Redpanda vs. Kafka: comparing architectures, capabilities, and performance
The main difference between them? Kafka is an established Java-based data streaming platform, with a large community and a robust ecosystem. Meanwhile, Redpanda is an emerging, Kafka-compatible tech written in C++, with an architecture designed for high performance and simplicity.
Introduction
Since its inception, Apache Kafka has firmly established itself as the de facto standard for data streaming. But it’s not the only technology you can use to work with streaming data. One of the alternatives is Redpanda, an emerging platform that provides compatibility with the Kafka protocol.
This blog post compares Kafka and Redpanda, by looking at their architectures, features, and performance characteristics. Before we dive into a detailed head-to-head comparison, here are some key takeaways:
- They’re both distributed pub/sub platforms, but they have different underlying architectures.
- They offer similar messaging features, but Kafka has superior native stream processing capabilities.
- Redpanda and Kafka are scalable platforms that provide low latency and high throughput. Redpanda theoretically offers better performance, but it’s best to run your own benchmarks to see which one is best suited to your specific use case and workload.
- Kafka provides a richer ecosystem of integrations and has a larger community, while Redpanda comes with a simpler, less complex architecture.
If you’re here because you’re planning to build an event-driven application, I recommend the “Guide to the Event-Driven, Event Streaming Stack,” which talks about all the components of EDA and walks you through a reference use case and decision tree to help you understand where each component fits in.
What is Apache Kafka?
Apache Kafka is a data streaming platform written in Java and Scala. It’s designed to handle high-velocity, high-volume, and fault-tolerant data streams. Kafka was originally developed at LinkedIn and later donated to the Apache Software Foundation. Kafka has quickly become a popular choice for building real-time data pipelines, event-driven architectures, and microservices applications.
What is Redpanda?
Redpanda (formerly Vectorized) is a data streaming platform developed using C++. It’s a high-performance alternative to Kafka that provides compatibility with the Kafka API and protocol. In fact, if you look at Redpanda’s website, you’ll get the feeling it’s a simple, cost-effective drop-in replacement for Kafka. Similar to Kafka, Redpanda is leveraged by businesses and developers for use cases like stream processing, real-time analytics, and event-driven architectures.
Redpanda vs. Kafka: architecture
Redpanda and Kafka are identical in some regards:
- They are distributed systems.
- Both have the concepts of producers, consumers, and brokers. Producers generate data and send it to brokers, while consumers read the data ingested by brokers.
- Redpanda and Kafka use topics to organize data. Producers write data to topics within brokers, and consumers read data from topics. Note that topics are multi-producer and multi-subscriber: a topic can have one or more producers that send messages to it, and one or many consumers that subscribe to it to receive messages.
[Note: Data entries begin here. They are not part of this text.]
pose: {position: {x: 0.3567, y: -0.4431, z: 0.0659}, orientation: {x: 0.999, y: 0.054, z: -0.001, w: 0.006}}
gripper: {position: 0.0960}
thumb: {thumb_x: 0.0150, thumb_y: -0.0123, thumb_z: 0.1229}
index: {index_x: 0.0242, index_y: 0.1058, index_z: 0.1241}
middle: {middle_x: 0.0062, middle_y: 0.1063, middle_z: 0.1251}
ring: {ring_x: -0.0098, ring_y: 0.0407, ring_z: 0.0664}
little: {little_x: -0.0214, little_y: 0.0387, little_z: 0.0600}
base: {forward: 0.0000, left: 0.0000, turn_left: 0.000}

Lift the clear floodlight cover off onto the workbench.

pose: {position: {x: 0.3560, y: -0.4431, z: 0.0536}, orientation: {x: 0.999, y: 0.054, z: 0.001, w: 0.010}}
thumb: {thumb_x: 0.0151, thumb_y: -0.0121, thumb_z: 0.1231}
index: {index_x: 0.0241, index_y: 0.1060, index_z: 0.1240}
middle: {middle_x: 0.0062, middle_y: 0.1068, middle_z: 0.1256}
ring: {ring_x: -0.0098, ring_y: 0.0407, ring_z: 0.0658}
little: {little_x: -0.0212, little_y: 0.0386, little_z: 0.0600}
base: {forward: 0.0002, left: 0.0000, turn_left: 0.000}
- Topics are split into partitions, which can be spread across multiple nodes. Partitioning offers benefits like fault tolerance, scalability, and parallelism.
- Both platforms store messages in order, in a distributed commit log. New messages are appended to the end of the log. This ensures data integrity and gives you the ability to replay messages if needed.
Now that we’ve covered their common denominators, let’s review the architectural differences between Kafka and Redpanda.
Kafka’s architecture
Kafka is written in Scala and Java and runs on the Java Virtual Machine (JVM), which means it inherits both the benefits (like platform independence) and the downsides (like garbage collection pauses) of JVM. Kafka is run as a cluster of one or more brokers. Note that you can have multiple Kafka clusters, and each of them can be deployed in different datacenters or regions.
In the diagram above, you can notice a ZooKeeper component, which is responsible for things like:
- Storing metadata about the Kafka cluster — for instance, information about topics, partitions, and brokers.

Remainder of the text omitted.